With the 1947 results in hand, investigators began to look at cause and effect. Although they felt that environmental influences had undoubtedly played a role there has been no agreement on cause [1]. In a retrospective, Deary and co-authors believed that the 1947 results were an early example of a phenomenon famously described by psychologist James Flynn [4]. Flynn observed that when the same intelligence test was administered to successive generations of test takers, the current generation invariably scored better on the test than did previous generations regardless of test design [5]. Flynn theorised that intelligence increases in response to an increasingly complex world [6].

If Flynn’s theory explains why children in 1947 were more intelligent than those in 1932 then the story ends and the Scottish Surveys return to obscurity. But there is an alternate theory, one that comes from studying children who have lived in leaded environments. As applied to the Scotland of the early twentieth century, the theory holds that as environmental lead contamination declined children in the 1947 Cohort absorbed less of the metal. It will be argued that together with changes in the social ecology of the country the decline resulted in a reduction in lead body burden. This reduction it is believed allowed children in the 1947 Cohort to perform better on the intelligence test than children in the earlier cohort.

2. Lead in Drinking Water

Roughly 150 years ago, cities all over the world installed lead pipes to distribute water,” wrote Dr. Werner Troesken in his book The Great Lead Water Pipe Disaster [7]. Municipally owned lead service pipes for the delivery of drinking water existed in Scotland until well into the early part of this century [8]. In the mid-1970s, in response to growing concerns about lead in the environment, authorities conducted the most comprehensive survey of lead in water ever undertaken in Great Britain [9]. What they found was that the amount of lead in drinking water correlated directly with the lead content of the pipes and fixtures supplying the water [9]. As part of the survey, authorities drew water samples from 2,317 randomly selected households in England, 574 in Scotland, and 290 in Wales [9]. After confirming that the survey’s demographics matched those of the countries under study, investigators extrapolated their findings. Based on “first draw” samples (see note 6) they estimated that 45.8% of homes in England, 58.4% in Scotland, and 37.9% in Wales had lead levels above a detectable minimum [9]. For the highest detected levels of lead (0.3 mg/L and greater), there was an even greater difference; 0.6% of homes in England, 11.3% in Scotland, and 0.8% in Wales were estimated to have such levels [9]. For “daytime” samples (see note 7) the differences trended in the same direction albeit with different numbers [9]. Lead-solvency, here defined as any process able to release lead into drinking water whether corrosion is present or not, explained much of the difference.
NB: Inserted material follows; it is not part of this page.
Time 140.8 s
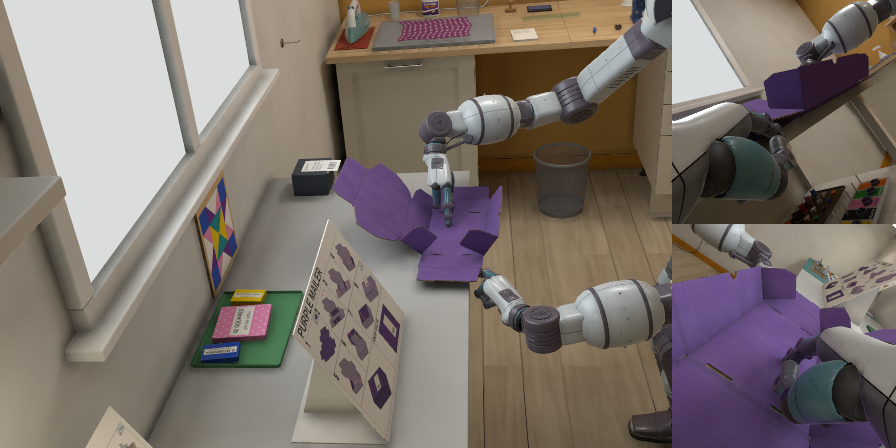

2.1. Lead Content of Household Plumbing

In the presence of lead plumbing the amount of lead in drinking water may be increased by: (a) increase in water acidity, (b) increase in water temperature, (c) age of the plumbing, (d) the use of lead-lined residential storage tanks, (e) the use of pipes made of different metals (usually copper and lead), (f) contact time between lead and water, (g) water pressure and turbulence of flow and, (h) thermal expansion of the pipe [10]. It can also be increased through the disruption of pipe deposits from public water flow cycling on and off and, as described above, the total lead content of the pipes and fixtures that connect the water main—which was usually made of steel or iron, not lead—with the household taps [11, 12]. In Scotland acidic water was the major reason for lead-solvency.

Reliable “always flowing” public water systems were uncommon in Great Britain until well into the twentieth century. For a variety of reasons, water service was routinely interrupted for several hours each day forcing the householder to look for other ways to keep water available at the tap [13, 14]. The usual solution was the household “cistern,” a large tank integrated into the plumbing that held as much as several hundred gallons or more. Frequently this was a large box made either of wood lined with lead or wholly of lead [12]. Cisterns were also common in rural areas where household water needs were met solely through the collection and storage of rain [14]. Although persistent published reports appeared alerting readers to the risk of poisoning from lead cisterns, improvements to plumbing infrastructure were not quickly or widely adopted. When they began to be implemented as part of new housing construction, it was too little and too late for the 1932 Cohort, all of whom had been born in 1921.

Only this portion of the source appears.